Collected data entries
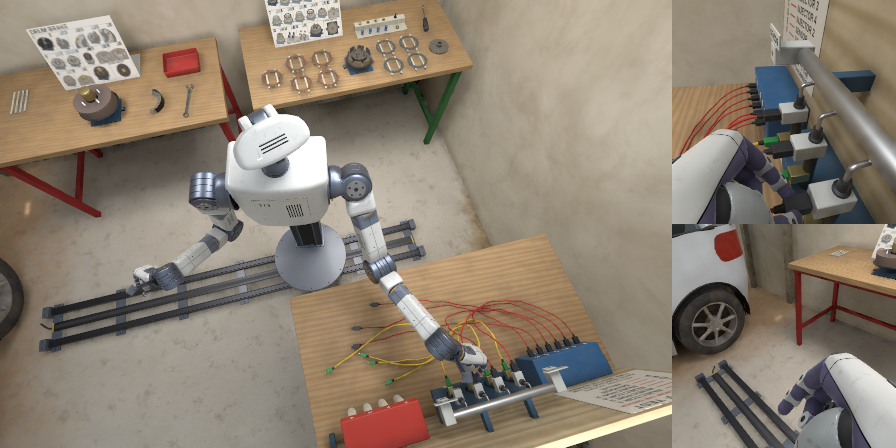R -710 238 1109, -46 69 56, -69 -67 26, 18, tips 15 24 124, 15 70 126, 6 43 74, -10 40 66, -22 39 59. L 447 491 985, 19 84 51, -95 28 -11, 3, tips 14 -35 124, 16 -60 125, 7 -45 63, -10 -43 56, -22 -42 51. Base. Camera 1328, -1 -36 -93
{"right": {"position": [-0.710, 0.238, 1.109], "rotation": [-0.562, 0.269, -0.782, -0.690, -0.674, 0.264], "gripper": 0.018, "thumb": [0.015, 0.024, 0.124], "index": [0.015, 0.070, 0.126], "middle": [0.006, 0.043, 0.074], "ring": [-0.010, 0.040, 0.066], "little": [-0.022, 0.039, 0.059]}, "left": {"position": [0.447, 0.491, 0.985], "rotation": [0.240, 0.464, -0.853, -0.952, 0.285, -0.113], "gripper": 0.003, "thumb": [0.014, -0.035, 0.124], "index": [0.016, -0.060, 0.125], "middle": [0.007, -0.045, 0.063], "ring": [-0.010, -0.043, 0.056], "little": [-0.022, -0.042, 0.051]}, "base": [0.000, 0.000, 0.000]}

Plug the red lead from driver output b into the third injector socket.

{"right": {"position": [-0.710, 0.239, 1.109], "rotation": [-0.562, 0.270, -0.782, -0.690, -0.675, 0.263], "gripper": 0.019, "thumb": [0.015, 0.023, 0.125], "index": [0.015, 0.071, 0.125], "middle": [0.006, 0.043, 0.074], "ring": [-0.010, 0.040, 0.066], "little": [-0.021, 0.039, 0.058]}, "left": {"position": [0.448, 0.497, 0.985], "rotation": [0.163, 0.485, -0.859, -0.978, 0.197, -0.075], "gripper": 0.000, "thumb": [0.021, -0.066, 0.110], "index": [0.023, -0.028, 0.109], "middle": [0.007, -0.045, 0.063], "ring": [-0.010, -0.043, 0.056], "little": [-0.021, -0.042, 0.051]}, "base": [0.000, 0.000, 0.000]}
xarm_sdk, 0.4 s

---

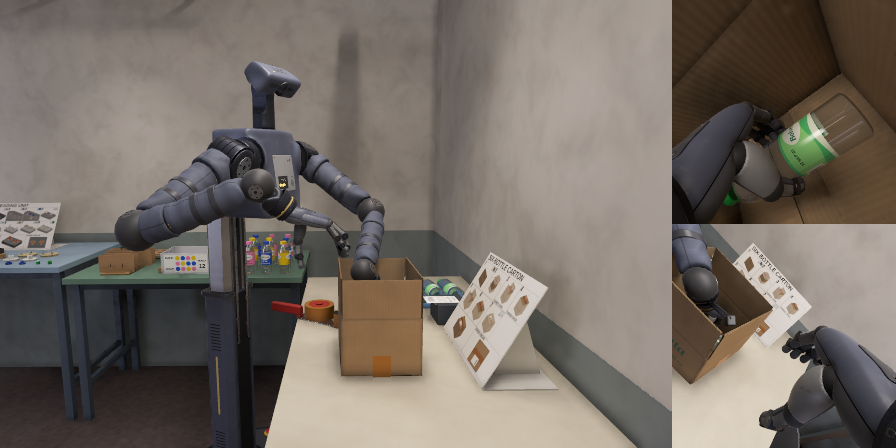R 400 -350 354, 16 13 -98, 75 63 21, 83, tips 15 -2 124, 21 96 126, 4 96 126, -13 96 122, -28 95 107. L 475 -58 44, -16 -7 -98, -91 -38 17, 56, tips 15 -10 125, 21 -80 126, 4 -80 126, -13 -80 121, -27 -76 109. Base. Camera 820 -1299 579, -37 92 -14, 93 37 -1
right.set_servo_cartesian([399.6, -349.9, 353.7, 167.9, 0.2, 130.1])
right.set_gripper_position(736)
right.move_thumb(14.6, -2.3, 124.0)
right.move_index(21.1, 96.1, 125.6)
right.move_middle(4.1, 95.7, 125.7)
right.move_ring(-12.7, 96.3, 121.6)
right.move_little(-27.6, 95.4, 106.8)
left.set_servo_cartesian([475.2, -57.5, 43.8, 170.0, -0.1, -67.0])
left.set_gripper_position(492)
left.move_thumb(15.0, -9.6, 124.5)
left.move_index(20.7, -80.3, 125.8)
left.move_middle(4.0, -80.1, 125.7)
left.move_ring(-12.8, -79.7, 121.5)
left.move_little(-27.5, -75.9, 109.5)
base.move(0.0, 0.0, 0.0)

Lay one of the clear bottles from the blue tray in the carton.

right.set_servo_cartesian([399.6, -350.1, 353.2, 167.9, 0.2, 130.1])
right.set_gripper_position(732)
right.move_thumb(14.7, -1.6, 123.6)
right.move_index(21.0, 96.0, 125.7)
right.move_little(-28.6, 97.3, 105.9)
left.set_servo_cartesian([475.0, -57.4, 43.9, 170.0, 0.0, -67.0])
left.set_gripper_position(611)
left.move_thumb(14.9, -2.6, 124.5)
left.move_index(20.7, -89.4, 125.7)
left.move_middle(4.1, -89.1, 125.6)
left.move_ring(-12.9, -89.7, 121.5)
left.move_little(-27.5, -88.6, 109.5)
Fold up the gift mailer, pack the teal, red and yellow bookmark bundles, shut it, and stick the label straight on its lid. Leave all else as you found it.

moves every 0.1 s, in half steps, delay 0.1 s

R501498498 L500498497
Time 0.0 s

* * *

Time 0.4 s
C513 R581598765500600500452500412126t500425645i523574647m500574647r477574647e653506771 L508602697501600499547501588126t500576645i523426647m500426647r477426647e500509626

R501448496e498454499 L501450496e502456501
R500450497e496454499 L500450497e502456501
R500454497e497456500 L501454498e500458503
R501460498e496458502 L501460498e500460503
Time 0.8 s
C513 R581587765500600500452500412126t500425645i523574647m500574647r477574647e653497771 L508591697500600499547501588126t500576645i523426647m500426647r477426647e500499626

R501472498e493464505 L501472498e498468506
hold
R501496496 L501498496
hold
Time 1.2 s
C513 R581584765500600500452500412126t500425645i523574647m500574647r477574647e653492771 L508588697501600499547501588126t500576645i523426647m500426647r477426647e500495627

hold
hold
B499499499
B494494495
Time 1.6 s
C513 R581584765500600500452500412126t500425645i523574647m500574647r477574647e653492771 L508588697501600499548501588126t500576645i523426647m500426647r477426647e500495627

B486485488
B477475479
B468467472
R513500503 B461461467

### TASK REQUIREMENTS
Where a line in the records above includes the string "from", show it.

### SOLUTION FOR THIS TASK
Plug the red lead from driver output b into the third injector socket.
Lay one of the clear bottles from the blue tray in the carton.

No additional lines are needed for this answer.